One of many creative projects resulting from the events of the past two years, Isolated // Together brought three of the province’s heritage arts organizations together with 34 artists to document the COVID-19 experience through dance, film, music, spoken word, photography and visual arts.
Matt Carter
It all started with a conversation.
As theatres and performing arts organizations across the country were forced to close their doors and cancel productions following the arrival of COVID-19, the future for the performing arts was looking pretty bleak. The entire industry was placed on hold, indefinitely.
Like arts administrators everywhere at the time, Susan Chalmers-Gauvin, CEO and co-founder of Atlantic Ballet Theatre of Canada and Igor Dobrovolskiy, the company’s Artistic Director were doing a lot of soul searching as the news settled in.
“This was before there were any federal supports in place and the arts community was in freefall. We were in lockdown and we were scared,” said Chalmers-Gauvin.

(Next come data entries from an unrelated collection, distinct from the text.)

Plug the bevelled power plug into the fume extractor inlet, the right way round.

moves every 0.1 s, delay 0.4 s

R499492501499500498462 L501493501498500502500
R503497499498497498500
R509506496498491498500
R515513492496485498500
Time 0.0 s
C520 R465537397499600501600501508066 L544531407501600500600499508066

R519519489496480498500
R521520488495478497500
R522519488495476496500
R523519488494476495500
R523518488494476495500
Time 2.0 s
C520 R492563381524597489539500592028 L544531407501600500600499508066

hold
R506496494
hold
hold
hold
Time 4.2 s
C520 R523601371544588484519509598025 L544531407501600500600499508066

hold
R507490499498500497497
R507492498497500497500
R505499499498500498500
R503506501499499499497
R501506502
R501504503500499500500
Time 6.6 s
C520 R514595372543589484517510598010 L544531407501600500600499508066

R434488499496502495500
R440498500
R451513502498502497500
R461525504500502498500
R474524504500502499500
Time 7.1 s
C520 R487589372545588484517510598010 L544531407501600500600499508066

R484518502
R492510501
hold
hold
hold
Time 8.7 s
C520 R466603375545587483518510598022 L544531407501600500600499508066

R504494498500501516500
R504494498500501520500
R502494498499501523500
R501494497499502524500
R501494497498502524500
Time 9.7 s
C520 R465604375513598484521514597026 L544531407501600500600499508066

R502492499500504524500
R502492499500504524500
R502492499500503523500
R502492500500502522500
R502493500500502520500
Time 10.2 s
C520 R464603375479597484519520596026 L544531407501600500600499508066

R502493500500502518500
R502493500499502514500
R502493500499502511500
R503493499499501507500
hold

“At some point Igor and I were having a conversation and he said, ‘I think we should be documenting this time in our history.’ And within 24 hours I received an email from Harrison Burton [at the media company] Brainworks saying basically the same thing.
“Burton was at home thinking about everything going on and asked if he could do something with us at Atlantic Ballet Theatre.”
Shortly after, Chalmers-Gauvin, Dobrovolskiy and Burton hopped on a call and started brainstorming ideas. Things began to take shape quickly.
“It all kind of seemed like a crazy idea,” said Chalmers-Gauvin. “But it was an opportunity to connect and to have a creative conversation when all this was happening around us. It was really heartwarming.”
The project grew to also involve Theatre New Brunswick and the Beaverbrook Art Gallery, each leading a separate task that would eventually form the body of work included in the performance/exhibition piece Isolated // Together.
For their part, Atlantic Ballet Theatre and Brainworks choreographed and filmed several videos with dancers performing in empty locations that would have otherwise been bustling with activity. The Moncton Market, the airport and many outdoor locations to name a few. Fredericton physical theatre company Solo Chicken Productions, Saint John’s Connection Dance Works, and dancer/choreographer Possesom Paul also contributed to the series. In total, 14 videos were made with original music composed by Clifford J. Doucette.
The Beaverbrook Art Gallery commissioned 14 visual artists to create masks that in some way represented their own experience at the time resulting in a beautifully broad range of designs, shapes and interpretations of what a mask can be.
“We knew at the time that masks would be part of our lives for a long time so that got us thinking about how a visual artists might represent their experience in that way,” said Chalmers-Gauvin.
At the time, Theatre New Brunswick had already been collecting stories about the pandemic’s arrival from patrons and friends through its project, Dear Rona. When asked to be a partner in this collaborative project by collecting stories from the community, the organization simply had to build upon its existing work to gather more voices from a broader portion of the province.
“Instead of waiting for the stories to come to us, we got active and sought out voices from our community,” said TNB Artistic Director Natasha MacLellan. “With help from our friends at the Multicultural Association of Fredericton and The Ville, we were able to document stories in English, French, Mandarin, Tamil, Filipino, Mi’kmag, Arabic and Hebrew to really highlight our province’s diversity and the range of experience this pandemic brought to us as a community.”
All of these various aspects reflecting the early days of the COVID-19 experience make up the current exhibition now on display at the Beaverbrook Art Gallery, which includes an isolation booth where visitors can curate their own mulit-media experience based on the videos, photographs and collected stories.
The project was funded through a strategic initiative fund put in place by the Department of Tourism, Heritage and Culture with the specific intent to support arts organizations at the time.
“This project was a real gift because suddenly we all had something to focus on in this terrible time, said Chalmers-Gauvin. “We had an artistic focus and we were connecting with each other.”
Isolated // Together has been on display since the gallery reopened in early April. The current exhibition wraps up on April 30th with a live dance/story performance based on the work from the exhibition.
“We’re doing a performance that will include the dancers and the masks and spoken word. It will be fragments or elements of the process we went through in our creative vision.”
The performance will be followed by a talk featuring members of Atlantic Ballet Theatre, Theatre New Brunswick, the Beaverbrook Art Gallery and some of the individual artists involved.
“We’re going to talk about how we all came together, what the project was about and we expect a majority of the 34 artists involved in this project to be there,” said Chalmers-Gauvin. “Afterwards we’ll go downstairs to the isolation booth where the masks are on display and everyone in attendance will then have the opportunity to meet the artists and talk about the project in greater detail.”